Professor UCLA Los Angeles, California, United States
Introduction: : Digital pathology has transformed cancer diagnostics by enabling whole-slide imaging (WSI), remote evaluation, and AI-assisted analysis. However, access to these tools remains relatively limited due to the high cost, large size, and operational demands of commercial scanners, which can cost over $200,000 and weigh upwards of 50 kg (Figure 1A). These limitations make digital pathology inaccessible in many low-resource or decentralized settings, where faster triage and diagnosis could have a significant clinical impact. To address this need, we developed BlurryScope, a compact and affordable scanning microscope that leverages motion-blurred video acquisition and deep learning for rapid tissue classification. Instead of relying on high-end optics or stop-and-stare scanning, BlurryScope continuously acquires blurred images while moving at 5,000 µm/s, reducing mechanical complexity and cost. These compromised images are then processed by a neural network trained to classify HER2 scores—a key biomarker in breast cancer—despite motion blur artifacts. BlurryScope automates the full workflow (Figure 1B) from scanning to HER2 classification using a Fourier transform-based deep learning pipeline. With a component cost under $650 and a total weight of just 2.26 kg, the system offers an accessible alternative or supplement to traditional WSI platforms. This work demonstrates a viable path toward democratizing digital pathology through AI-driven hardware simplification, especially in underserved healthcare environments.
Materials and
Methods: : BlurryScope is a compact scanning microscope constructed using a modified AmScope M150 optical system, a 10×/0.25 NA objective lens, an RGB CMOS camera, and a custom 3D-printed mechanical stage driven by stepper motors. The system operates in a continuous linear scanning mode at 5,000 µm/s, introducing bidirectional motion blur into each stitched image. A full whole-slide scan takes under five minutes, with a throughput of 2.4 mm²/s. The raw video output is processed using automated MATLAB-based stitching algorithms to generate whole-slide images. To demonstrate clinical relevance, we applied BlurryScope to the classification of HER2 scores on immunohistochemically (IHC) stained breast tissue microarrays (TMAs). The dataset included 1,144 patient tissue cores for training and 284 cores for blind testing. Each slide was scanned three times to assess consistency. A Fourier transform-based deep neural network was trained to perform both 4-class (0, 1+, 2+, 3+) and 2-class (0/1+ vs. 2+/3+) HER2 scoring. The full pipeline—scanning, stitching, cropping, labeling, and classification—is fully automated (Figure 1B). Classification models were implemented in PyTorch and optimized with AdamW. Confidence intervals (CIs) were used to filter uncertain predictions. Testing was performed on a workstation equipped with an NVIDIA RTX 3090 GPU. The total system cost remained under $650.
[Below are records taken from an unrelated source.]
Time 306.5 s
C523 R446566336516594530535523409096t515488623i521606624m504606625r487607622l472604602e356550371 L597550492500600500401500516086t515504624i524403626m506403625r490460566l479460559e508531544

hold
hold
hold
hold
Results, Conclusions, and Discussions:: BlurryScope achieved high performance in automated HER2 scoring, demonstrating classification accuracies of 79.3% for 4-class (0, 1+, 2+, 3+) and 89.7% for 2-class (0/1+ vs. 2+/3+) inference on a blind test set of 284 patient tissue cores. Reproducibility was evaluated by scanning each specimen three times under varying orientations, yielding a prediction consistency of 86.2% across repeated measurements. Accuracy improved further when filtering low-confidence predictions using confidence interval (CI) thresholds, with a minimal trade-off in coverage. Despite acquiring motion-blurred images, the deep learning pipeline successfully extracted diagnostic features relevant for HER2 scoring, validating the viability of AI-compensated hardware simplification. Compared to commercial WSI scanners, BlurryScope maintained competitive accuracy (~5% lag) while operating at a fraction of the cost, weight, and size. These results support the utility of BlurryScope as a triage tool or rapid pre-screening platform in digital pathology. Its low-cost design ( <$650), compact footprint (35×35×35 cm), and end-to-end automation position it as a scalable solution for clinics, labs, or remote environments with limited resources. While not a replacement for gold-standard scanners, BlurryScope offers a practical and accessible alternative that leverages AI to democratize histopathological analysis. Future work will explore multi-biomarker expansion and 3D imaging applications.